Но нечистая сила повела меня не той дорогой. Не удивляйтесь, в горах я стал суеверным. Мне вдруг показалось, что я иду в противоположную сторону. Хоть и не вниз, а вверх — все равно могу поклясться, что Говерла каким-то чудом опрокинулась своим куполом в бездну и я пробираюсь к ее подножию. Теперь самоуверенность моя исчезает, и я уже не твердо знаю, куда иду.
Меня останавливают роскошные кустики высокогорных цветов — рододендронов, они кровавыми пятнами заалели под ногами. Рододендроны. Я не впервые их вижу. Дома у меня, на окне, рядом с кактусом и аспарагусом, стоят и они — старейшие цветы нашей планеты. Они не украшают комнаты. Мне иной раз жаль было смотреть на грустно склоненные звоночки, никнущие в тоске по холодным туманам, каменистой почве, горным суровым кряжам. В вазонах они серые и чужие. В горах их не сменяешь на самые красивые оранжерейные розы, потому что здесь они украшают землю.
Я нарвал их целый букет и иду вниз наудачу. Туристы повеселели: завеса тумана становится прозрачнее, и наконец нас обливает багрянцем заходящего солнца. Спутники мои разбивают палатки, а я с большим букетом высокогорных цветов направляюсь к пастушьему шалашу. Хорошо, что под вечер набрел на жилье. А мне навстречу от самого ручейка, что струится внизу, летит песня:
Я рад, что случай свел меня с жителями гор. Знаю: заговорю с этим звонким голоском, как старый знакомый.
Из-под кудрей вопросительно смотрят добрые темно-голубые глаза.
— Где я, девушка?
— На Завуялье.
— А что это такое?
Смех. Прозрачный и чистый, как эта родниковая вода, что возле шалаша стекает по деревянному желобку. Смотрим друг на друга, ждем, кто первый перестанет улыбаться.
— Туда ходили? — кивает она головой на окутанные туманом вершины гор и показывает на цветы.

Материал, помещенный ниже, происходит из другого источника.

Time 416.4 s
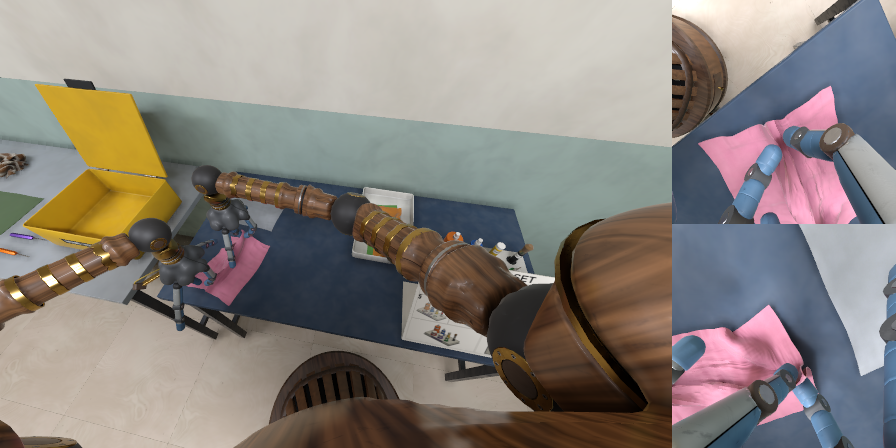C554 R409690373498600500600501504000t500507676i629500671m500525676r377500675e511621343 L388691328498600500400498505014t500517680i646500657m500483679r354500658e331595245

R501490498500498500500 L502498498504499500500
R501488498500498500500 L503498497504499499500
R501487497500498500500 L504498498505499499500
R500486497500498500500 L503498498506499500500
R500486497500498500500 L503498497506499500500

— Да, ходил за рододендронами.
— Что? Да это же гогодник!
— Пускай гогодник. Ты там была?
Опять этот самый журчащий смех, только теперь я слышу в нем иронию.

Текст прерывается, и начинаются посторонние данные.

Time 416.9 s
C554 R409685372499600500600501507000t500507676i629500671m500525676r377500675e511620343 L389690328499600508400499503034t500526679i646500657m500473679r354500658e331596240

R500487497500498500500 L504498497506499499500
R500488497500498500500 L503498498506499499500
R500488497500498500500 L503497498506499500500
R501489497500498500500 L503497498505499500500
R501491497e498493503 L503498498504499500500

Передо мной стройная, как елочка, свежая, как горный воздух, прелестная, как цветок рододендрона, девушка.
— Что ты тут делаешь?
— Брынзу бью.
Святая простота! Имеет ли она понятие о своей красоте?
— А где же Завуялье?
Девушка показывает рукой на тропинку, сбегающую вниз между нависшими берегами, а сама отходит в сторону. Нет, она не проводит, сам дойдешь. Так говорят ее глаза — темно-голубые весенние бриндуши[2].
— Как тебя зовут?
— Как маму.
— А маму как?
— Как меня.
Я пленен сегодняшним днем. Я хочу, чтоб он продолжался и завтра. И послезавтра. И через неделю.

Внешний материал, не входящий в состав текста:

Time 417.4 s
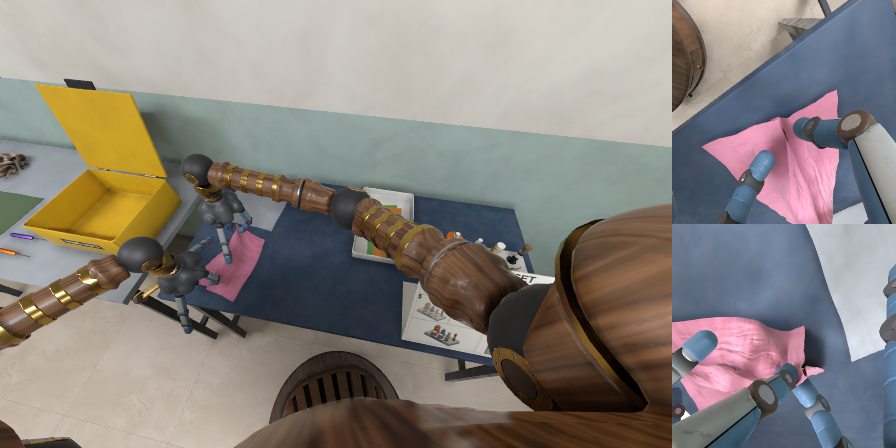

Я так немногого хочу… Жители гор имеют больше. Они берут себе гомон гор, шум елей, небо в клубах облаков, песню рек — как свою собственную.
Я не сумею все это взять. Мне хотелось бы продлить сегодняшний день, сегодняшнее впечатление, чтобы записать…
•
Живу у людей, от которых узнаю больше, чем из многих томов этнографических сборников. Мой хозяин — старый лесник. С его слов записываю легенды, которых нет ни у Гнатюка, ни у Шухевича. С вечера до поздней ночи слушаю его рассказы. Что б он ни сказал, всему верю. Чтобы познать этот край, надо верить в сказку. Здесь люди облекают действительность в фантазию. Реальное и фантастическое они воспринимают с одинаковой уверенностью.
Старый лесник знает, например, что в скором времени лесорубы перестанут спускать лес по желобам. Это тяжело. Надо срубить дерево, пустить в желоб, а затем тянуть трактором, а то и на лошадях к Черемошу. А будет так: построят башни на склонах гор, а от них пойдут стальные канаты на сплав. Такими дорогами будет идти дерево.
Верю. Будет и здесь механизация.
Старик знает, что к лесорубам приходят нявки — русалки. Они пеньем заманивают парубков в лесные дебри, и те не возвращаются больше в свои шалаши. Лесник сам видел нявку, когда еще был молодым.
И в это верю. Я ее тоже видел на Завуяловской полонине.
Старик рассказывает мне о Довбуше — известное и новое. Я слушаю чарующую легенду о борьбе гуцула со злым чернокнижником Черногором.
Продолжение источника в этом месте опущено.